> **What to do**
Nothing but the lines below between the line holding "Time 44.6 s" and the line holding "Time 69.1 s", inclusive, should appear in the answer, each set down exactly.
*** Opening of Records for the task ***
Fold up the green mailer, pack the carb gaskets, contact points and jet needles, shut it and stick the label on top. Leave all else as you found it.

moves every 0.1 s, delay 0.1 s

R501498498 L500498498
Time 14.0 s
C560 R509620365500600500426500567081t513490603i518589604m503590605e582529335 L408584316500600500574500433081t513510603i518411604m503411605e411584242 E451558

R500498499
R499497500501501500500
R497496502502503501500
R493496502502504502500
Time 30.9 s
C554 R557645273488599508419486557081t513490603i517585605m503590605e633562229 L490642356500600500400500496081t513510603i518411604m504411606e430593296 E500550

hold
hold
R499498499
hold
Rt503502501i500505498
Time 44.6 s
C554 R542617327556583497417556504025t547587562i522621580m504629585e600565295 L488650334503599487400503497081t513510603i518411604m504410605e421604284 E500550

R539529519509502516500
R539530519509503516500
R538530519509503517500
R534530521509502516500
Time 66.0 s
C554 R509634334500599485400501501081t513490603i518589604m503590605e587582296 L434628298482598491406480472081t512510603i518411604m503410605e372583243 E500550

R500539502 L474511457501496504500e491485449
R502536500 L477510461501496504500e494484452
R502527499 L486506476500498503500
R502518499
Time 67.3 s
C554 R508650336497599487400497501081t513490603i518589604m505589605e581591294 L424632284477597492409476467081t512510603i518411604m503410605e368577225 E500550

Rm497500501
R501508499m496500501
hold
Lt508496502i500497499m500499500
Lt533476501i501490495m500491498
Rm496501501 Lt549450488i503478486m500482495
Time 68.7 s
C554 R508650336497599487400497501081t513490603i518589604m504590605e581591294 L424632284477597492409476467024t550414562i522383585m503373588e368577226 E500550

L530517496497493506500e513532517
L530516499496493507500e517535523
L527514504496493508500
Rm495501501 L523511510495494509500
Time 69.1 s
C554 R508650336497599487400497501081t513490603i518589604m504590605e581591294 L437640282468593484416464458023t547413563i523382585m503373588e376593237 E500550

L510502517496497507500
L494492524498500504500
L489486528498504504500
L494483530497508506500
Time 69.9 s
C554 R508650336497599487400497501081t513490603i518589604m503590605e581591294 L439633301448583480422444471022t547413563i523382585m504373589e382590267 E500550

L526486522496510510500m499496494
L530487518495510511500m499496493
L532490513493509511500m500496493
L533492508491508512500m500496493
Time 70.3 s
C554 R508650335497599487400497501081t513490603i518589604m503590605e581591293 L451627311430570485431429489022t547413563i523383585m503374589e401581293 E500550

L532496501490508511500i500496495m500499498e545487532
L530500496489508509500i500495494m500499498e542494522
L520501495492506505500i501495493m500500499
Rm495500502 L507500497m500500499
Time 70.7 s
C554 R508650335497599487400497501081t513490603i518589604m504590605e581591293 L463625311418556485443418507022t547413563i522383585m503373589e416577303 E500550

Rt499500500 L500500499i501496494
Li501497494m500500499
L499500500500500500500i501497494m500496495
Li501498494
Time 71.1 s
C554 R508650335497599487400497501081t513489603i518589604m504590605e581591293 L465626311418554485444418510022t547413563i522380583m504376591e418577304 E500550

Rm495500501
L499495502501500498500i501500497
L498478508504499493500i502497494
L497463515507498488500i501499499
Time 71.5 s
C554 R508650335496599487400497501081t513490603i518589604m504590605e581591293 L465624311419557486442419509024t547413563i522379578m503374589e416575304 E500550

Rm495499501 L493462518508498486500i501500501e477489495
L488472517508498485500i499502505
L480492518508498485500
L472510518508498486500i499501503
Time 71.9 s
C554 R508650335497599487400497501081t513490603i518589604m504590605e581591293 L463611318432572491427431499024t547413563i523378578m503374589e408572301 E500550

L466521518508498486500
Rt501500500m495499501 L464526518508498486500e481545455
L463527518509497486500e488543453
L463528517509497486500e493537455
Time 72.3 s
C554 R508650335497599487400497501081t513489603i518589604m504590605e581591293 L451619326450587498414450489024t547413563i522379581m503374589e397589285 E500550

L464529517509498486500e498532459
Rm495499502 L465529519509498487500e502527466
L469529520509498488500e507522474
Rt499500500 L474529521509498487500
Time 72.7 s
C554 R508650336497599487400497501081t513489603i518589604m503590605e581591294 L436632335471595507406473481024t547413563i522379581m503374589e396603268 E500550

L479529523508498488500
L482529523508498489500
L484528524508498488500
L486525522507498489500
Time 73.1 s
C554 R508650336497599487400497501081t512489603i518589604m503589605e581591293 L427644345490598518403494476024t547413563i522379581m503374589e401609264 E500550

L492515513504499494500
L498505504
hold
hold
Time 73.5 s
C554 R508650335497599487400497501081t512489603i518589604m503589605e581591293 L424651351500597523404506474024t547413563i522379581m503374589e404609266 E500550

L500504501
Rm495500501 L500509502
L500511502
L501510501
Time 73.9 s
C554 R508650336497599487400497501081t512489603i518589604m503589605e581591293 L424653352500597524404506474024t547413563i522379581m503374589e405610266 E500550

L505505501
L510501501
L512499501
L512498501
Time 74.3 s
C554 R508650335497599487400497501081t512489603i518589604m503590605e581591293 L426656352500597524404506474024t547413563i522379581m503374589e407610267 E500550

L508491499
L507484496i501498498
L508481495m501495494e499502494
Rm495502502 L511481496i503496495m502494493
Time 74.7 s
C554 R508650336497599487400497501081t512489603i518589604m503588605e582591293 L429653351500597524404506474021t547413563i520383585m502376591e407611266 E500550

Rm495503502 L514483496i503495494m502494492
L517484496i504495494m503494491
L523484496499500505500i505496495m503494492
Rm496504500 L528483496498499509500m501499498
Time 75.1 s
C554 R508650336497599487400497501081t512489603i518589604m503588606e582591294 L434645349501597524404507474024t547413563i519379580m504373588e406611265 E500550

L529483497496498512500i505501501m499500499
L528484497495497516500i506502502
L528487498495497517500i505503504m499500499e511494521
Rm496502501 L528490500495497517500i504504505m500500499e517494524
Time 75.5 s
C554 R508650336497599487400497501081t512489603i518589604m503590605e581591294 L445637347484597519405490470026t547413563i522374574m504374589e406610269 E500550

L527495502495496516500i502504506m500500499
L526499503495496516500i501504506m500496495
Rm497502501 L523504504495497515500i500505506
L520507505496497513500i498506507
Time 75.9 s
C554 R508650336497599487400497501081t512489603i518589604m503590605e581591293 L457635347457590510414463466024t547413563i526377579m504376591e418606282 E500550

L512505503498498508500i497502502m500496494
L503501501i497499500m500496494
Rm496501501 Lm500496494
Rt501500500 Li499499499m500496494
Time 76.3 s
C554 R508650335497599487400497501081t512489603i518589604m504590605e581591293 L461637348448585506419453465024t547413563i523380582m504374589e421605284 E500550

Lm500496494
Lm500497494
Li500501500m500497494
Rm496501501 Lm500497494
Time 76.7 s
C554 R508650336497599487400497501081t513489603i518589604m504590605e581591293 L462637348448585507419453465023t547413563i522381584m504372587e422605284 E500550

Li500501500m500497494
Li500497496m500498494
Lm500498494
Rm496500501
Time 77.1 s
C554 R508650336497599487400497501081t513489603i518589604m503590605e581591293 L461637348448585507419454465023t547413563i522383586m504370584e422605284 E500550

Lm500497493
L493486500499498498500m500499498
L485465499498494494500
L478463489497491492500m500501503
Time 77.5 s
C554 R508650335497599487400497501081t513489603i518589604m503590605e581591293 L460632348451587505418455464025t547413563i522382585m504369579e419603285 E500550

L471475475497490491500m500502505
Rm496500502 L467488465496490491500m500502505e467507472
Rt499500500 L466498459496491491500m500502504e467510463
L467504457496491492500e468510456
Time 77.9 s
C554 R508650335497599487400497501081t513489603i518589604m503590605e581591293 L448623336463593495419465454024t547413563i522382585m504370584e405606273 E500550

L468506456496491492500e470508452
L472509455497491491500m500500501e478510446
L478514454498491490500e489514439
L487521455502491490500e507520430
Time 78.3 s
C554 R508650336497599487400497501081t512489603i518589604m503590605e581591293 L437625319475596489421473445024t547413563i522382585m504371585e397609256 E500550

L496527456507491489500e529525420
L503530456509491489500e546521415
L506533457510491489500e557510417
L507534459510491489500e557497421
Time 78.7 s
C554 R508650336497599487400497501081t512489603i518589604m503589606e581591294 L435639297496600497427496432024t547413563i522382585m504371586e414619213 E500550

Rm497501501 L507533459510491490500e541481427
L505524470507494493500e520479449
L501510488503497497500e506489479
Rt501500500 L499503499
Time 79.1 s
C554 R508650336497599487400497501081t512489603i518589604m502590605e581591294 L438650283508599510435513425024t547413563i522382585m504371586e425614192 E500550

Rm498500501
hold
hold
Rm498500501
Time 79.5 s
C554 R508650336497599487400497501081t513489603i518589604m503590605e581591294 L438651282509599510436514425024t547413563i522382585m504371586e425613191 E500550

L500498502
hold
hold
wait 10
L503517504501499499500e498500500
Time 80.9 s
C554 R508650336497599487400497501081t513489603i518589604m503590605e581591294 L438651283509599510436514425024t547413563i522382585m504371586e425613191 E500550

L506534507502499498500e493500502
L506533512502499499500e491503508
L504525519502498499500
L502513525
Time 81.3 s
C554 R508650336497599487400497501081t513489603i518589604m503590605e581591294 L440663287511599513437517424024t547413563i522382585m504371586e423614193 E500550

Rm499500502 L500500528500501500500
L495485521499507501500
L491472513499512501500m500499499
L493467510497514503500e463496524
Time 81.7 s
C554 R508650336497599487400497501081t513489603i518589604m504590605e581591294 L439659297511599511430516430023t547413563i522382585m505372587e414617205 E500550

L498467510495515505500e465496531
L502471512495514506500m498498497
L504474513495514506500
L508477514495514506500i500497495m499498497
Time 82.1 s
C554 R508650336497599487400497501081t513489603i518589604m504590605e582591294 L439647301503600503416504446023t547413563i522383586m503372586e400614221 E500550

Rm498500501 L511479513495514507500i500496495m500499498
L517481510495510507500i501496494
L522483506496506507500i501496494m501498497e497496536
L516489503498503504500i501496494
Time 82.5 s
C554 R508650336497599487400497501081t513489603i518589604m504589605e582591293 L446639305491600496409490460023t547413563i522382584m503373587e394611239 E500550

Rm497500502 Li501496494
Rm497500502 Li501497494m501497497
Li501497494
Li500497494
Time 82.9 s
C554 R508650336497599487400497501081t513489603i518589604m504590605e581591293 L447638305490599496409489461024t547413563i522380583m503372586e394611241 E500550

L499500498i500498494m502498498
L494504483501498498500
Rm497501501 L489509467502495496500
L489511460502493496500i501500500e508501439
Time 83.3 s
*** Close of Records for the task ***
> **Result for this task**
Time 44.6 s
C554 R542617327556583497417556504025t547587562i522621580m504629585e600565295 L488650334503599487400503497081t513510603i518411604m504410605e421604284 E500550

R539529519509502516500
R539530519509503516500
R538530519509503517500
R534530521509502516500
Time 66.0 s
C554 R509634334500599485400501501081t513490603i518589604m503590605e587582296 L434628298482598491406480472081t512510603i518411604m503410605e372583243 E500550

R500539502 L474511457501496504500e491485449
R502536500 L477510461501496504500e494484452
R502527499 L486506476500498503500
R502518499
Time 67.3 s
C554 R508650336497599487400497501081t513490603i518589604m505589605e581591294 L424632284477597492409476467081t512510603i518411604m503410605e368577225 E500550

Rm497500501
R501508499m496500501
hold
Lt508496502i500497499m500499500
Lt533476501i501490495m500491498
Rm496501501 Lt549450488i503478486m500482495
Time 68.7 s
C554 R508650336497599487400497501081t513490603i518589604m504590605e581591294 L424632284477597492409476467024t550414562i522383585m503373588e368577226 E500550

L530517496497493506500e513532517
L530516499496493507500e517535523
L527514504496493508500
Rm495501501 L523511510495494509500
Time 69.1 s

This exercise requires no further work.